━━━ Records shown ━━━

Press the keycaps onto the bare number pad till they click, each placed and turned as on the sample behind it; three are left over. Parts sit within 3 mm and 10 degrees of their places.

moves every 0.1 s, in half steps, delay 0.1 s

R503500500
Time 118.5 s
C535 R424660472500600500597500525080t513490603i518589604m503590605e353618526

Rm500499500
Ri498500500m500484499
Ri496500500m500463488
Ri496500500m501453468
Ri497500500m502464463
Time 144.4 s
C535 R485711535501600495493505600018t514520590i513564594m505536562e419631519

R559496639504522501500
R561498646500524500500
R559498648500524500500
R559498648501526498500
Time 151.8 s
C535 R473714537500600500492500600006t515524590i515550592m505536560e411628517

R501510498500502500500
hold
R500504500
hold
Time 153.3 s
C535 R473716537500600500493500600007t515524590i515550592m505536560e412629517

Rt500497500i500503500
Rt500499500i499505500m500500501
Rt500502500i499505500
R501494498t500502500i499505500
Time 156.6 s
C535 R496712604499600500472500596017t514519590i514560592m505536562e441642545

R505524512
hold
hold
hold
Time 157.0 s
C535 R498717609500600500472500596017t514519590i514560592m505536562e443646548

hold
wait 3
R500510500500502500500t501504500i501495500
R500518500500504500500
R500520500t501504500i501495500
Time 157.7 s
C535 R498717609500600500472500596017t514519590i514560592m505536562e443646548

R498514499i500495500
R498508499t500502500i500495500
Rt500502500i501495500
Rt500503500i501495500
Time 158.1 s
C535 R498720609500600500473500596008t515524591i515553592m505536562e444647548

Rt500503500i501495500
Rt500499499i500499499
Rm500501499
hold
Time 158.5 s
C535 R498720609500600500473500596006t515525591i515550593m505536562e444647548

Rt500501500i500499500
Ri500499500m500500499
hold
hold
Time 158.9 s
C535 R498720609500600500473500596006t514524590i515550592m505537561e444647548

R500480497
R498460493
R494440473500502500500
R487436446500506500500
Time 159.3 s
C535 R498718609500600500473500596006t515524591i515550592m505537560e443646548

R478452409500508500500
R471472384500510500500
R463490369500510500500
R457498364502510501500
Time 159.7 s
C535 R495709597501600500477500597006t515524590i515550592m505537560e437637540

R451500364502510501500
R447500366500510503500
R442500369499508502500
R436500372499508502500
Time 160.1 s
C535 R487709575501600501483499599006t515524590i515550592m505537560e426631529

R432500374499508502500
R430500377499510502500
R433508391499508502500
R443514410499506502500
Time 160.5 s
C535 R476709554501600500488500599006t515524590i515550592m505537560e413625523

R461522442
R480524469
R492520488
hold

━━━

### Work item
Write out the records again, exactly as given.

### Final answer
Press the keycaps onto the bare number pad till they click, each placed and turned as on the sample behind it; three are left over. Parts sit within 3 mm and 10 degrees of their places.

moves every 0.1 s, in half steps, delay 0.1 s

R503500500
Time 118.5 s
C535 R424660472500600500597500525080t513490603i518589604m503590605e353618526

Rm500499500
Ri498500500m500484499
Ri496500500m500463488
Ri496500500m501453468
Ri497500500m502464463
Time 144.4 s
C535 R485711535501600495493505600018t514520590i513564594m505536562e419631519

R559496639504522501500
R561498646500524500500
R559498648500524500500
R559498648501526498500
Time 151.8 s
C535 R473714537500600500492500600006t515524590i515550592m505536560e411628517

R501510498500502500500
hold
R500504500
hold
Time 153.3 s
C535 R473716537500600500493500600007t515524590i515550592m505536560e412629517

Rt500497500i500503500
Rt500499500i499505500m500500501
Rt500502500i499505500
R501494498t500502500i499505500
Time 156.6 s
C535 R496712604499600500472500596017t514519590i514560592m505536562e441642545

R505524512
hold
hold
hold
Time 157.0 s
C535 R498717609500600500472500596017t514519590i514560592m505536562e443646548

hold
wait 3
R500510500500502500500t501504500i501495500
R500518500500504500500
R500520500t501504500i501495500
Time 157.7 s
C535 R498717609500600500472500596017t514519590i514560592m505536562e443646548

R498514499i500495500
R498508499t500502500i500495500
Rt500502500i501495500
Rt500503500i501495500
Time 158.1 s
C535 R498720609500600500473500596008t515524591i515553592m505536562e444647548

Rt500503500i501495500
Rt500499499i500499499
Rm500501499
hold
Time 158.5 s
C535 R498720609500600500473500596006t515525591i515550593m505536562e444647548

Rt500501500i500499500
Ri500499500m500500499
hold
hold
Time 158.9 s
C535 R498720609500600500473500596006t514524590i515550592m505537561e444647548

R500480497
R498460493
R494440473500502500500
R487436446500506500500
Time 159.3 s
C535 R498718609500600500473500596006t515524591i515550592m505537560e443646548

R478452409500508500500
R471472384500510500500
R463490369500510500500
R457498364502510501500
Time 159.7 s
C535 R495709597501600500477500597006t515524590i515550592m505537560e437637540

R451500364502510501500
R447500366500510503500
R442500369499508502500
R436500372499508502500
Time 160.1 s
C535 R487709575501600501483499599006t515524590i515550592m505537560e426631529

R432500374499508502500
R430500377499510502500
R433508391499508502500
R443514410499506502500
Time 160.5 s
C535 R476709554501600500488500599006t515524590i515550592m505537560e413625523

R461522442
R480524469
R492520488
hold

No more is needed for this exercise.